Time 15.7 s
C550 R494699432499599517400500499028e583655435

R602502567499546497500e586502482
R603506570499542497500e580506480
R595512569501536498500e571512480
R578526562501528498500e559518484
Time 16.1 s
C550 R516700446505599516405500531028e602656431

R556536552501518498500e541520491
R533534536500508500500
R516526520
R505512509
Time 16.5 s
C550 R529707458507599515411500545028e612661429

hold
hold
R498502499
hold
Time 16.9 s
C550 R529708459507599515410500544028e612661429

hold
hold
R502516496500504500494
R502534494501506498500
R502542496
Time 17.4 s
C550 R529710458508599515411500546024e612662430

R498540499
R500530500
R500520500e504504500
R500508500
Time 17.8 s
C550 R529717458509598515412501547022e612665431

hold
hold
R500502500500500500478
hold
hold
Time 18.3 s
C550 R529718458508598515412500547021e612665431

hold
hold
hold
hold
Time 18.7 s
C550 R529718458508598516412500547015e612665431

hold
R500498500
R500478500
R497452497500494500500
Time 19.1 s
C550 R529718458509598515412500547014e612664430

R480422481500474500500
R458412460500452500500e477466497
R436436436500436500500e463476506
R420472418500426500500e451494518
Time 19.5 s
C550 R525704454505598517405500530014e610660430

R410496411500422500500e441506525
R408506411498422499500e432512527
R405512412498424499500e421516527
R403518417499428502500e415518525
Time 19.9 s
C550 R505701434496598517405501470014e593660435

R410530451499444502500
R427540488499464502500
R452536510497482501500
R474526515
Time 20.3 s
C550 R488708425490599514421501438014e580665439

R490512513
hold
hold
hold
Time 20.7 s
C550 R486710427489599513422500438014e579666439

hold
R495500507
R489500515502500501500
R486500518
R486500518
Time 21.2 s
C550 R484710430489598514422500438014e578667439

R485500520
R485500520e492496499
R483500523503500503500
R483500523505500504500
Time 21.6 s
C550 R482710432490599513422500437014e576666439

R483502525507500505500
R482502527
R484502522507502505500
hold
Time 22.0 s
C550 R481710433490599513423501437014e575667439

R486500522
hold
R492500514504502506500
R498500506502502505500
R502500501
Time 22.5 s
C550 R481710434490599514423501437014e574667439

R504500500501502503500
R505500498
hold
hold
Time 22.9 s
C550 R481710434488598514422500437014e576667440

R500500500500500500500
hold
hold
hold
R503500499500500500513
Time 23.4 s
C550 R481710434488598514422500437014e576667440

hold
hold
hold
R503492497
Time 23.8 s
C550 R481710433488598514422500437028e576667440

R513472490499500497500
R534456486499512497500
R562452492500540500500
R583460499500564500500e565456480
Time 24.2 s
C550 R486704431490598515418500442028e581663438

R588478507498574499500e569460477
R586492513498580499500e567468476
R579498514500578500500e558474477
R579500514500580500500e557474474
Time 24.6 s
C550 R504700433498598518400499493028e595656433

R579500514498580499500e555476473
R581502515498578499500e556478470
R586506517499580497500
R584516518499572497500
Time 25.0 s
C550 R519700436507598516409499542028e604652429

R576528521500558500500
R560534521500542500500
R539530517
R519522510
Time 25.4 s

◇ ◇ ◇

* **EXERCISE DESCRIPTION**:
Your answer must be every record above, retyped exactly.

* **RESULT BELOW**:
Time 15.7 s
C550 R494699432499599517400500499028e583655435

R602502567499546497500e586502482
R603506570499542497500e580506480
R595512569501536498500e571512480
R578526562501528498500e559518484
Time 16.1 s
C550 R516700446505599516405500531028e602656431

R556536552501518498500e541520491
R533534536500508500500
R516526520
R505512509
Time 16.5 s
C550 R529707458507599515411500545028e612661429

hold
hold
R498502499
hold
Time 16.9 s
C550 R529708459507599515410500544028e612661429

hold
hold
R502516496500504500494
R502534494501506498500
R502542496
Time 17.4 s
C550 R529710458508599515411500546024e612662430

R498540499
R500530500
R500520500e504504500
R500508500
Time 17.8 s
C550 R529717458509598515412501547022e612665431

hold
hold
R500502500500500500478
hold
hold
Time 18.3 s
C550 R529718458508598515412500547021e612665431

hold
hold
hold
hold
Time 18.7 s
C550 R529718458508598516412500547015e612665431

hold
R500498500
R500478500
R497452497500494500500
Time 19.1 s
C550 R529718458509598515412500547014e612664430

R480422481500474500500
R458412460500452500500e477466497
R436436436500436500500e463476506
R420472418500426500500e451494518
Time 19.5 s
C550 R525704454505598517405500530014e610660430

R410496411500422500500e441506525
R408506411498422499500e432512527
R405512412498424499500e421516527
R403518417499428502500e415518525
Time 19.9 s
C550 R505701434496598517405501470014e593660435

R410530451499444502500
R427540488499464502500
R452536510497482501500
R474526515
Time 20.3 s
C550 R488708425490599514421501438014e580665439

R490512513
hold
hold
hold
Time 20.7 s
C550 R486710427489599513422500438014e579666439

hold
R495500507
R489500515502500501500
R486500518
R486500518
Time 21.2 s
C550 R484710430489598514422500438014e578667439

R485500520
R485500520e492496499
R483500523503500503500
R483500523505500504500
Time 21.6 s
C550 R482710432490599513422500437014e576666439

R483502525507500505500
R482502527
R484502522507502505500
hold
Time 22.0 s
C550 R481710433490599513423501437014e575667439

R486500522
hold
R492500514504502506500
R498500506502502505500
R502500501
Time 22.5 s
C550 R481710434490599514423501437014e574667439

R504500500501502503500
R505500498
hold
hold
Time 22.9 s
C550 R481710434488598514422500437014e576667440

R500500500500500500500
hold
hold
hold
R503500499500500500513
Time 23.4 s
C550 R481710434488598514422500437014e576667440

hold
hold
hold
R503492497
Time 23.8 s
C550 R481710433488598514422500437028e576667440

R513472490499500497500
R534456486499512497500
R562452492500540500500
R583460499500564500500e565456480
Time 24.2 s
C550 R486704431490598515418500442028e581663438

R588478507498574499500e569460477
R586492513498580499500e567468476
R579498514500578500500e558474477
R579500514500580500500e557474474
Time 24.6 s
C550 R504700433498598518400499493028e595656433

R579500514498580499500e555476473
R581502515498578499500e556478470
R586506517499580497500
R584516518499572497500
Time 25.0 s
C550 R519700436507598516409499542028e604652429

R576528521500558500500
R560534521500542500500
R539530517
R519522510
Time 25.4 s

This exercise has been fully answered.